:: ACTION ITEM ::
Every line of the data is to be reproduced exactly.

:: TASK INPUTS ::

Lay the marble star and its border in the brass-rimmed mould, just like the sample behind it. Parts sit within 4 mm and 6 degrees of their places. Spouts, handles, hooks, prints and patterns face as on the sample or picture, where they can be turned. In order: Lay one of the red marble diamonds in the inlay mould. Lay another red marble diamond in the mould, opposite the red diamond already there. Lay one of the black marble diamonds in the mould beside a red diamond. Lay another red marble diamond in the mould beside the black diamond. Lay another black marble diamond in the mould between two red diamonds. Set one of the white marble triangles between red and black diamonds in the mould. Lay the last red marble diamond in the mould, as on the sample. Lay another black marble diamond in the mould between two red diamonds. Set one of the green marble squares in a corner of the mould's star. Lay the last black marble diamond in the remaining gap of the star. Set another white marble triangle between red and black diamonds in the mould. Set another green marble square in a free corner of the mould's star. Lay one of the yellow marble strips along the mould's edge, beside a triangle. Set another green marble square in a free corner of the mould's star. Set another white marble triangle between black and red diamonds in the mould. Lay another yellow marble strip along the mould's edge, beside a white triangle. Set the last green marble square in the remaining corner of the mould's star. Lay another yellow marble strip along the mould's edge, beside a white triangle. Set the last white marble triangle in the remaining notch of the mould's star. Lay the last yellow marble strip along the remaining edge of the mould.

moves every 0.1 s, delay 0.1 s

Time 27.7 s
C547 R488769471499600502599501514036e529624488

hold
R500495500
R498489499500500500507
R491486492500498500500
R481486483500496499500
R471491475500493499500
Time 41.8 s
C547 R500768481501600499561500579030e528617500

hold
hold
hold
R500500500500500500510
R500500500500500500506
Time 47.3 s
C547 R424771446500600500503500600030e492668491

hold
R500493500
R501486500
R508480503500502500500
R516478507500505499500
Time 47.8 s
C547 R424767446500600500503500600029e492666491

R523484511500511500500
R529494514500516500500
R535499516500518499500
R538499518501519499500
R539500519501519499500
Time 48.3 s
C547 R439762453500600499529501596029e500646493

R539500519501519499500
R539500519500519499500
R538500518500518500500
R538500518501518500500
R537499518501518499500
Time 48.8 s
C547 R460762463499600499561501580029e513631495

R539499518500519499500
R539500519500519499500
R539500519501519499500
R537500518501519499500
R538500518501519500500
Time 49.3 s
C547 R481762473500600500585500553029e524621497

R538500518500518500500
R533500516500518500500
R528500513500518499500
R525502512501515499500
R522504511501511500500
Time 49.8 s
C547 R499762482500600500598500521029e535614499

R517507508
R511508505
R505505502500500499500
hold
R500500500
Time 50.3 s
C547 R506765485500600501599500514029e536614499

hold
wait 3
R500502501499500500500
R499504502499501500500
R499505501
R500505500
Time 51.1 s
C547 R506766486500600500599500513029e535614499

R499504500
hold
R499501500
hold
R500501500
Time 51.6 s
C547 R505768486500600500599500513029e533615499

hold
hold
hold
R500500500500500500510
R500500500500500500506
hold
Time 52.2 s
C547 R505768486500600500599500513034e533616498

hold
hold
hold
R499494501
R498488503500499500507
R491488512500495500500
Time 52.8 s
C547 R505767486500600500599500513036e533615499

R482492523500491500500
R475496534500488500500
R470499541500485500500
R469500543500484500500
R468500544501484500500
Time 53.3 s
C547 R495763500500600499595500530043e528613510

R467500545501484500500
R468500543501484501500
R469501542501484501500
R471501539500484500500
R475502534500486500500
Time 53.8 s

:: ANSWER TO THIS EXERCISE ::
Lay the marble star and its border in the brass-rimmed mould, just like the sample behind it. Parts sit within 4 mm and 6 degrees of their places. Spouts, handles, hooks, prints and patterns face as on the sample or picture, where they can be turned. In order: Lay one of the red marble diamonds in the inlay mould. Lay another red marble diamond in the mould, opposite the red diamond already there. Lay one of the black marble diamonds in the mould beside a red diamond. Lay another red marble diamond in the mould beside the black diamond. Lay another black marble diamond in the mould between two red diamonds. Set one of the white marble triangles between red and black diamonds in the mould. Lay the last red marble diamond in the mould, as on the sample. Lay another black marble diamond in the mould between two red diamonds. Set one of the green marble squares in a corner of the mould's star. Lay the last black marble diamond in the remaining gap of the star. Set another white marble triangle between red and black diamonds in the mould. Set another green marble square in a free corner of the mould's star. Lay one of the yellow marble strips along the mould's edge, beside a triangle. Set another green marble square in a free corner of the mould's star. Set another white marble triangle between black and red diamonds in the mould. Lay another yellow marble strip along the mould's edge, beside a white triangle. Set the last green marble square in the remaining corner of the mould's star. Lay another yellow marble strip along the mould's edge, beside a white triangle. Set the last white marble triangle in the remaining notch of the mould's star. Lay the last yellow marble strip along the remaining edge of the mould.

moves every 0.1 s, delay 0.1 s

Time 27.7 s
C547 R488769471499600502599501514036e529624488

hold
R500495500
R498489499500500500507
R491486492500498500500
R481486483500496499500
R471491475500493499500
Time 41.8 s
C547 R500768481501600499561500579030e528617500

hold
hold
hold
R500500500500500500510
R500500500500500500506
Time 47.3 s
C547 R424771446500600500503500600030e492668491

hold
R500493500
R501486500
R508480503500502500500
R516478507500505499500
Time 47.8 s
C547 R424767446500600500503500600029e492666491

R523484511500511500500
R529494514500516500500
R535499516500518499500
R538499518501519499500
R539500519501519499500
Time 48.3 s
C547 R439762453500600499529501596029e500646493

R539500519501519499500
R539500519500519499500
R538500518500518500500
R538500518501518500500
R537499518501518499500
Time 48.8 s
C547 R460762463499600499561501580029e513631495

R539499518500519499500
R539500519500519499500
R539500519501519499500
R537500518501519499500
R538500518501519500500
Time 49.3 s
C547 R481762473500600500585500553029e524621497

R538500518500518500500
R533500516500518500500
R528500513500518499500
R525502512501515499500
R522504511501511500500
Time 49.8 s
C547 R499762482500600500598500521029e535614499

R517507508
R511508505
R505505502500500499500
hold
R500500500
Time 50.3 s
C547 R506765485500600501599500514029e536614499

hold
wait 3
R500502501499500500500
R499504502499501500500
R499505501
R500505500
Time 51.1 s
C547 R506766486500600500599500513029e535614499

R499504500
hold
R499501500
hold
R500501500
Time 51.6 s
C547 R505768486500600500599500513029e533615499

hold
hold
hold
R500500500500500500510
R500500500500500500506
hold
Time 52.2 s
C547 R505768486500600500599500513034e533616498

hold
hold
hold
R499494501
R498488503500499500507
R491488512500495500500
Time 52.8 s
C547 R505767486500600500599500513036e533615499

R482492523500491500500
R475496534500488500500
R470499541500485500500
R469500543500484500500
R468500544501484500500
Time 53.3 s
C547 R495763500500600499595500530043e528613510

R467500545501484500500
R468500543501484501500
R469501542501484501500
R471501539500484500500
R475502534500486500500
Time 53.8 s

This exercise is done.